The upcoming seventh UNWTO & WTM Ministers’ Summit is set to discuss measures to help governments across the world to better align their tourism and aviation policies to benefit both sectors.
The Summit – How to Bridge the Gap Between Tourism and Aviation Policies – will be held on November 5, 2013 and follows the discussions at last May’s UNWTO & ATM Ministerial Forum held in Dubai.
The Summit will facilitate global tourism ministers and industry leaders to resolve all related issues for ensuring a better coordinated view, when formulating and implementing policies for tourism and aviation. It will particularly focus on:
The factors to be considered in bringing air transport and tourism policies closer together
The opportunities and challenges facing air transport development, particularly infrastructure, taxes and levies, visa facilitation and regulation
The success factors and remaining obstacles to better-coordinated policy making
The Summit comes as tourists increasingly prefer aircraft travel; in 2012, more than half of the one billion registered tourists travelled by aircraft. However, governments across the globe continue to outline transport and tourism policies entirely independently of one another, often, policies are formed that are aggressively damaging to one another. Such shortsighted measures are said to act as a major constraint on both sectors with a consequent impact on the economy.

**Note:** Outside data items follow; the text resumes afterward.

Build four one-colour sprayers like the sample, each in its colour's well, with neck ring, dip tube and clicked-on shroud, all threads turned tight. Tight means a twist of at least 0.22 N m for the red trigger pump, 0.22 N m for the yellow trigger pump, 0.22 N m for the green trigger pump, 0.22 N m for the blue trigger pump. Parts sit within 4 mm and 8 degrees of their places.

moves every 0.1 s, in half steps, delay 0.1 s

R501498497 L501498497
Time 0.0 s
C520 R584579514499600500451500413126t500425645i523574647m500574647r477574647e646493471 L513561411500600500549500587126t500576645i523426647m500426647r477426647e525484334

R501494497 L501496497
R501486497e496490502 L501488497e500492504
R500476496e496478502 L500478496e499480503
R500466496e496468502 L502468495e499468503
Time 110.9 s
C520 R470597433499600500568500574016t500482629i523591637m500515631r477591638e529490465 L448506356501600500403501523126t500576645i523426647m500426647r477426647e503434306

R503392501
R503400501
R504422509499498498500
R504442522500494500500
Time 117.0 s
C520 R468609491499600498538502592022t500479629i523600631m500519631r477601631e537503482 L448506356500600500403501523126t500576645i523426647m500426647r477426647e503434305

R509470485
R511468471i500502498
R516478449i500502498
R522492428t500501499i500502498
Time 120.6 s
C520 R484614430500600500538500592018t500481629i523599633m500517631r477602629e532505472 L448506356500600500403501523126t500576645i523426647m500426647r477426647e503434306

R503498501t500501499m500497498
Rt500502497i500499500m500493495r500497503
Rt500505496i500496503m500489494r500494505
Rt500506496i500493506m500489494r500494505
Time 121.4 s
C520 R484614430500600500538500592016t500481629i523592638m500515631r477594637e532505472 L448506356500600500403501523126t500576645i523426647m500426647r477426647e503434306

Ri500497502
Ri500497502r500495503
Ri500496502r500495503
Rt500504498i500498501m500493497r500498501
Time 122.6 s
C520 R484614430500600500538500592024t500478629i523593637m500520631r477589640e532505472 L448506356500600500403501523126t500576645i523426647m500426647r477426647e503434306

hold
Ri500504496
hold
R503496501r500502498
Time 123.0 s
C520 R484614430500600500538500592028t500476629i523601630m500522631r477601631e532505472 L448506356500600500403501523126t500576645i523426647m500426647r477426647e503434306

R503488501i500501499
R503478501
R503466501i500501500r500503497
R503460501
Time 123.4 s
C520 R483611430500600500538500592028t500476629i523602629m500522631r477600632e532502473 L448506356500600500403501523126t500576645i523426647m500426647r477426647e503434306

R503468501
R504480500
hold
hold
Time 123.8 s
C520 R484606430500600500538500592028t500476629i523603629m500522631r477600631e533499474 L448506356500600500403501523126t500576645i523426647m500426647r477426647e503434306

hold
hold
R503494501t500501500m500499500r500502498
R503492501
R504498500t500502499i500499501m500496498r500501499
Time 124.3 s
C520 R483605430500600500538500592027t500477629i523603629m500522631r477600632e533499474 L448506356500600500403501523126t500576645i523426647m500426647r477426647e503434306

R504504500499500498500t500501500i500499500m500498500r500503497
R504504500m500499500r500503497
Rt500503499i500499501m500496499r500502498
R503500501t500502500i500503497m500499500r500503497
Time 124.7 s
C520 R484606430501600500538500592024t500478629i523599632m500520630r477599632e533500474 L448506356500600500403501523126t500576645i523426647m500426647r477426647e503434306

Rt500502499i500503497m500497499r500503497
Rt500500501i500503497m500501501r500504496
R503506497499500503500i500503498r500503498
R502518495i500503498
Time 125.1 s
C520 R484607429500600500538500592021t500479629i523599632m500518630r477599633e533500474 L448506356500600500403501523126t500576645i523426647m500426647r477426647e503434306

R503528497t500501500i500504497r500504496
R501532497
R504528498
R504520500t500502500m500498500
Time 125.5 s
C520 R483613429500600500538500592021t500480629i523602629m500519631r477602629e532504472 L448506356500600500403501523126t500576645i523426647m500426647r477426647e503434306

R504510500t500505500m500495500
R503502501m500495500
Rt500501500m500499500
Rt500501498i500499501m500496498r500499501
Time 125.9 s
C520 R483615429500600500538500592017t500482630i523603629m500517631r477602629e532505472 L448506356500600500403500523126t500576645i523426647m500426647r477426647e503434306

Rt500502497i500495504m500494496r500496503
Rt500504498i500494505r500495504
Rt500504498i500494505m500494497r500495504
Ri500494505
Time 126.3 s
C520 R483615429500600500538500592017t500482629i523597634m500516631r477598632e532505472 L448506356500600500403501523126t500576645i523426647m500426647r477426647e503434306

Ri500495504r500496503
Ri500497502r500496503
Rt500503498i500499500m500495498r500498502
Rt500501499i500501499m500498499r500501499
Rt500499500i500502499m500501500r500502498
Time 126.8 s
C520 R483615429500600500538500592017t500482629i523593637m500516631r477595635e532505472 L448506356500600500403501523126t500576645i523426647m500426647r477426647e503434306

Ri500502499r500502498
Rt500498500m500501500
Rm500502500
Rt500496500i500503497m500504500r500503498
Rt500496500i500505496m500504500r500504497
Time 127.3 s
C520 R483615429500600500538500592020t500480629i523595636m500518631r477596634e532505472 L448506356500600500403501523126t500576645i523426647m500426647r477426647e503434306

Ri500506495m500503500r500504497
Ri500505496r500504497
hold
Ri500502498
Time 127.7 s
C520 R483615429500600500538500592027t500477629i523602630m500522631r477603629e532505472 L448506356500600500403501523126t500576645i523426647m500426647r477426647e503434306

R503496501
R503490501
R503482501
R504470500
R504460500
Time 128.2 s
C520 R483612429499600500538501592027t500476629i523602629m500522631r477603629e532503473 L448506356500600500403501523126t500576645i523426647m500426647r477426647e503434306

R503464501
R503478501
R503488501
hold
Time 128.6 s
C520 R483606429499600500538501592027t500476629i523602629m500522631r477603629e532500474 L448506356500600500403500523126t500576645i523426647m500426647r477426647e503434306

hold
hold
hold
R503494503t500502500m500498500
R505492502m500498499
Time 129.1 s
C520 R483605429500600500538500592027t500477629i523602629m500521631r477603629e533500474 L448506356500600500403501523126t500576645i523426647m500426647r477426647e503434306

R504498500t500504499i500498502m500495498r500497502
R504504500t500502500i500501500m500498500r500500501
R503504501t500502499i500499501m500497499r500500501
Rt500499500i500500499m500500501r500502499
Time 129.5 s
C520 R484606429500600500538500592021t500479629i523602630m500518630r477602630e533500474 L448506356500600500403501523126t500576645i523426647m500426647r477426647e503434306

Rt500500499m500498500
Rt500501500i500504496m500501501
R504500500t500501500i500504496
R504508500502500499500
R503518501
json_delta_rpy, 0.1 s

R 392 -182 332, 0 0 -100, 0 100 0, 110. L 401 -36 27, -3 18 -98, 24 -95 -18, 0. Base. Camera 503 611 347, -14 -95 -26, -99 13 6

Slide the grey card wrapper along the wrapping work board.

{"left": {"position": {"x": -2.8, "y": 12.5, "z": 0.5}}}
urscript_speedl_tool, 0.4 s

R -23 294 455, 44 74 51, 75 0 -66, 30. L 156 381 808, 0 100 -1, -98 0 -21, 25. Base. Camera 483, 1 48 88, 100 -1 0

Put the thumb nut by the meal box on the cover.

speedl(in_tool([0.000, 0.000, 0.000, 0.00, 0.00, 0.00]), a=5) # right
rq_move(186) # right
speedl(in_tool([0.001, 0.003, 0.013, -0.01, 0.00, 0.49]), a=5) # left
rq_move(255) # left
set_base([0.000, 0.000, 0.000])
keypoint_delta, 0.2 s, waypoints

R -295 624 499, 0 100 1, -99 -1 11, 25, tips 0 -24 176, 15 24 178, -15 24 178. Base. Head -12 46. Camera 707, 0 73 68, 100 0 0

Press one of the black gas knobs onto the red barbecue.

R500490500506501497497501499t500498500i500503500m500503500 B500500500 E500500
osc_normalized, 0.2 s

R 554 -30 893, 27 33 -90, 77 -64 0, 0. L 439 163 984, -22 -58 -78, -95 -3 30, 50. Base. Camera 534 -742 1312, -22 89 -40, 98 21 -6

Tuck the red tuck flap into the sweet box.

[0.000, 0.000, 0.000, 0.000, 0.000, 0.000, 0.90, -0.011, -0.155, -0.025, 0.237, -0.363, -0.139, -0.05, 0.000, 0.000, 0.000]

Reed Travel Exhibitions, senior director, World Travel Market, Simon Press, said: ‘By working with the UNWTO to attract so many tourism ministers and travel bosses from around the world, WTM is in a unique position. The Summit means the world’s most influential private and public sector decision makers in tourism can meet and have meaningful dialogue over the issues that affect the industry and the potential solutions for them.
‘It is vital that those creating aviation policy work closely with those overseeing tourism to ensure both their countries and our industry are in the strongest possible position to thrive. This will ensure the steady growth we are currently enjoying continues long into the future,’ he added.